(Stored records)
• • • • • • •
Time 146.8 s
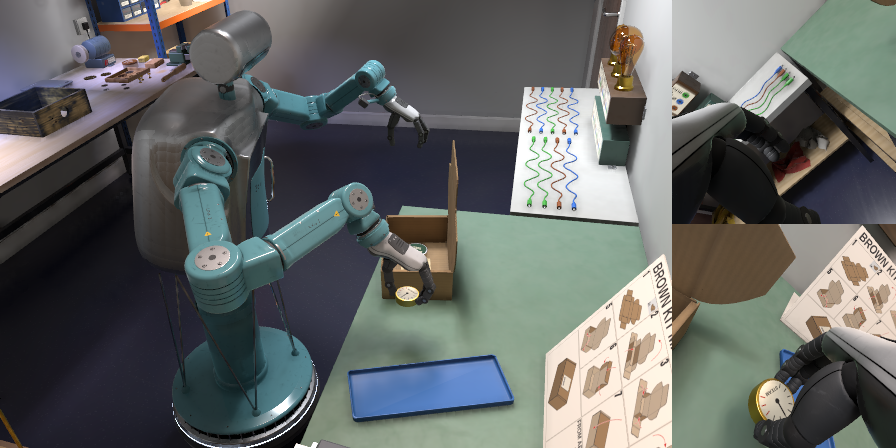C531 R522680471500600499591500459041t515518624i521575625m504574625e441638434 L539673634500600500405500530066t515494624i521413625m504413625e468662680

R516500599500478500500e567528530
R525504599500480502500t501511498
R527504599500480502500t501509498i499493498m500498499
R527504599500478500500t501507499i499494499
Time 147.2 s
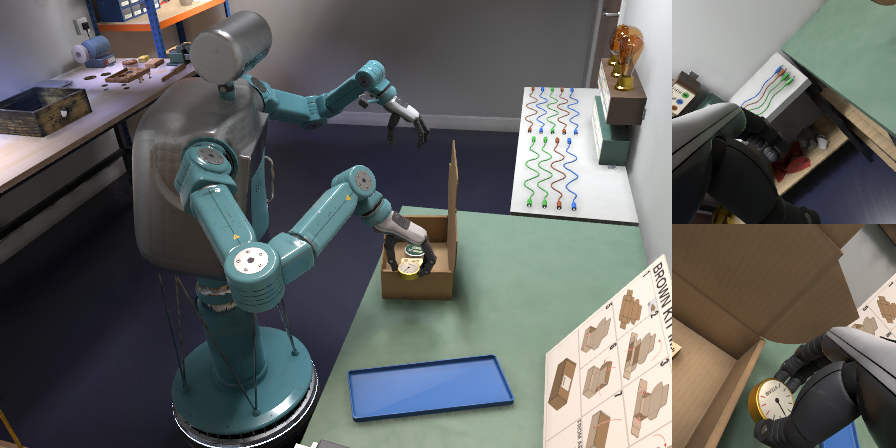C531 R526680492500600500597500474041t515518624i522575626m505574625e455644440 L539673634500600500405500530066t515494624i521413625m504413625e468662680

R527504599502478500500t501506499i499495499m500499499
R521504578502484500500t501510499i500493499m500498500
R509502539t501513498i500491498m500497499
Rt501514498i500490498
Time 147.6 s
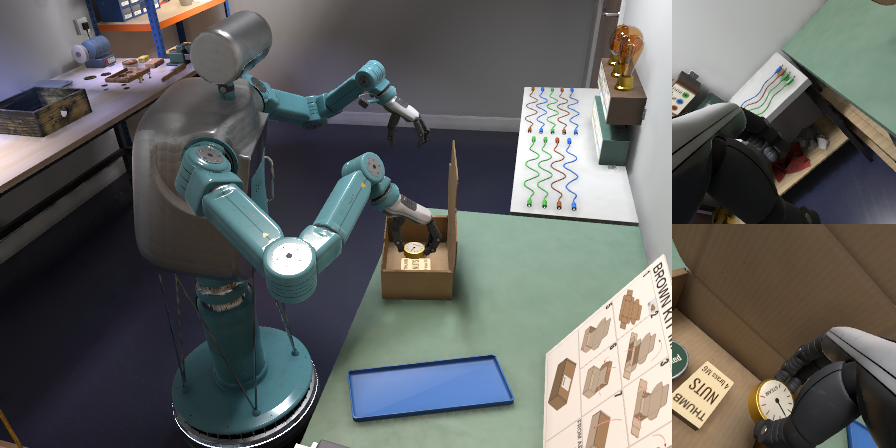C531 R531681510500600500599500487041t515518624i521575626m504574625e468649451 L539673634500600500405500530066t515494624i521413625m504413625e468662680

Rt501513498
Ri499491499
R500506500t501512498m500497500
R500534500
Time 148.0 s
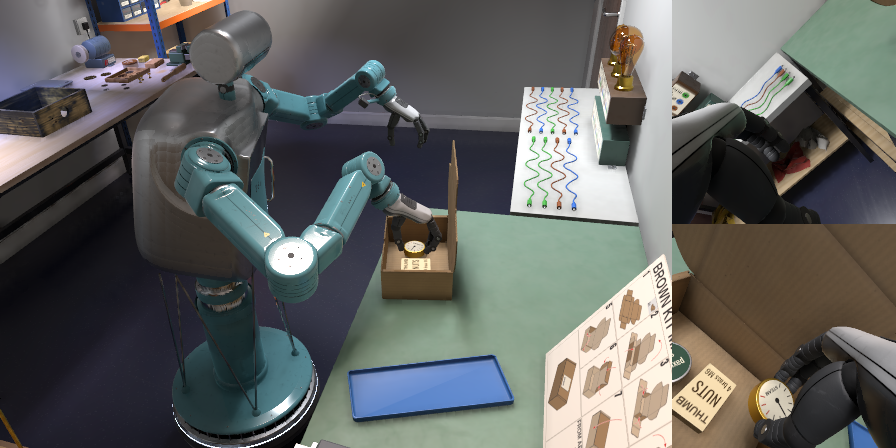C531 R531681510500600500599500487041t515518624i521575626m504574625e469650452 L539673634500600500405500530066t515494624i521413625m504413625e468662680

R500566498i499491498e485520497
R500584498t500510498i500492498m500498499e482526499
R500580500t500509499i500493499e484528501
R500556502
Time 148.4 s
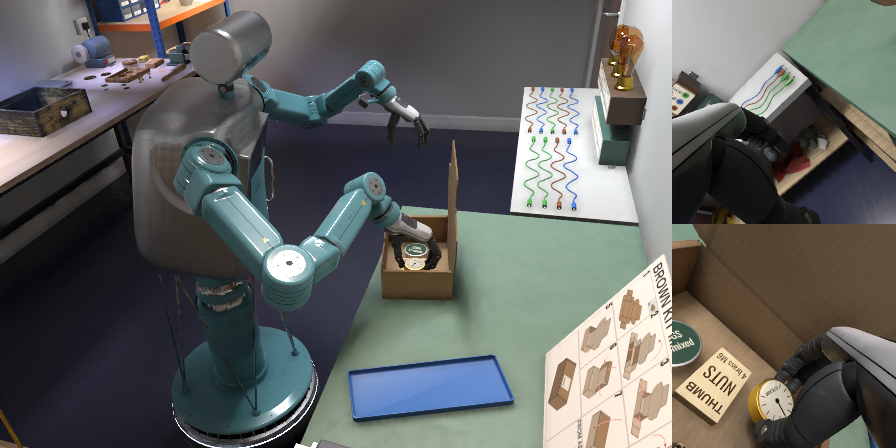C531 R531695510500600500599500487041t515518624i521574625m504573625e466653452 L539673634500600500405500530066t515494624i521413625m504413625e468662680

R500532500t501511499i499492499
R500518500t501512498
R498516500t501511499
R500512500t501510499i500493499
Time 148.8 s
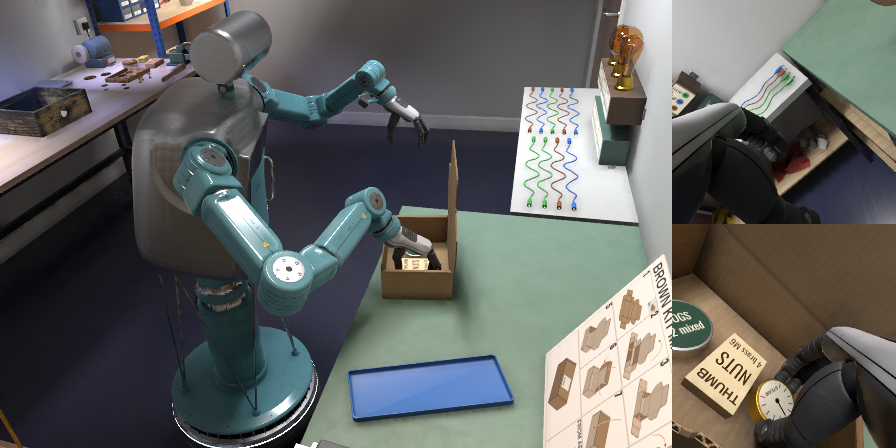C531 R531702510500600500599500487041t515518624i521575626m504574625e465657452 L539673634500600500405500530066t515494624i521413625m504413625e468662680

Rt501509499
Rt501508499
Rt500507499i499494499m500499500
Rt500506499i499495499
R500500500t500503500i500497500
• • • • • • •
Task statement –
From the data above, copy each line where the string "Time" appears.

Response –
Time 146.8 s
Time 147.2 s
Time 147.6 s
Time 148.0 s
Time 148.4 s
Time 148.8 s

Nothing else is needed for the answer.